I have a static library, say mystaticlib.a. I want to see its contents, such as the number of object files inside it.
How can I do this on gcc?
On gcc, use ar -t.
-t option of the gnu archiver (ar) writes a table of contents of archive to the standard output. Only the files specified by the file operands shall be included in the written list. If no file operands are specified, all files in archive shall be included in the order of the archive.
More info here.
You can see the contents (the .o files that went into it) and the defined symbols by using nm. If this contains C++ code you should use the -C option to demangle the symbol names:
nm -C libschnoeck.a | less
On a Mac, simply use
nm libschnoeck.a | less
There is no -C option with the Mac version of nm.
It just stumbled over this:
You can open an archive (.a) with 7zip.
Also works for the object files in the archive.
Listing all sorts of contents like .text, .bss, .data, etc. with their offset, length, type, ...
Furthermore its possible to unpack all, using a hex editor or notepad++ to view the contents.
I tested this with an archive created with GNUToolsARMEmbedded\2018-q4-major\bin\arm-none-eabi- Toolchain
and 7Zip 16.04 (64-bit)
I just discovered that you can use readelf -a to display the contents of all the object files in a static library.
Invoke the readelf command like this: $ readelf -a mystaticlib.a.
How do I determine whether a function exists within a library, or list out the functions in a compiled library?
You can use the nm command to list the symbols in static libraries.
nm -g -C <libMylib.a>
For ELF binaries, you can use readelf:
readelf -sW a.out | awk '$4 == "FUNC"' | c++filt
-s: list symbols
-W: don't cut too long names
The awk command will then filter out all functions, and c++filt will unmangle them. That means it will convert them from an internal naming scheme so they are displayed in human readable form. It outputs names similar to this (taken from boost.filesystem lib):
285: 0000bef0 91 FUNC WEAK DEFAULT 11 boost::exception::~exception()
Without c++filt, the name is displayed as _ZN5boost9exceptionD0Ev
For Microsoft tools, "link /dump /symbols <filename>" will give you the gory details. There are probably other ways (or options) to give an easier to read listing.

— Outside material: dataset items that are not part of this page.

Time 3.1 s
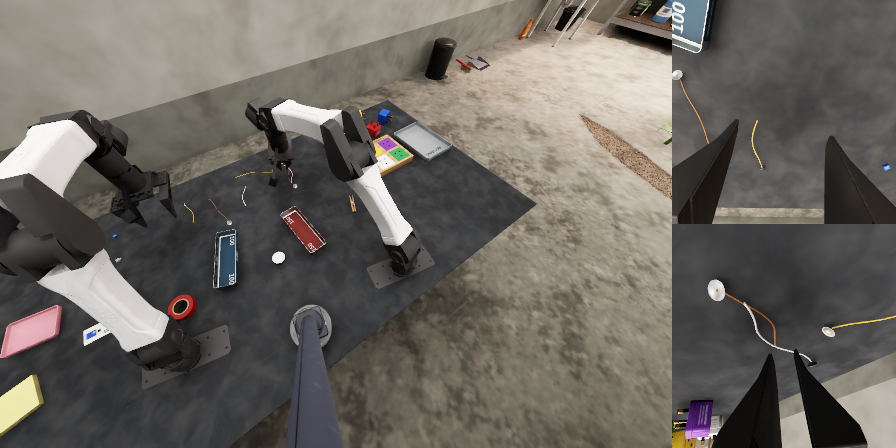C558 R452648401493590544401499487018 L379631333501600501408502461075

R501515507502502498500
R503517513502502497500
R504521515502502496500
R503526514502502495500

Under Linux/Unix you can use objdump -T to list the exported symbols contained in a given object. Under Windows there's dumpbin (IIRC dumpbin /exports). Note that C++ function names are mangled in order to allow overloads.
EDIT: after seeing codelogic's anwser I remembered that objdump also understands -C to perform de-mangling.
use this command:
objdump -t "your-library"
It will print more than you want - not just function names, but the entire symbol table. Check the various attributes of the symbols you get, and you will be able to sort out the functions from variables and stuff.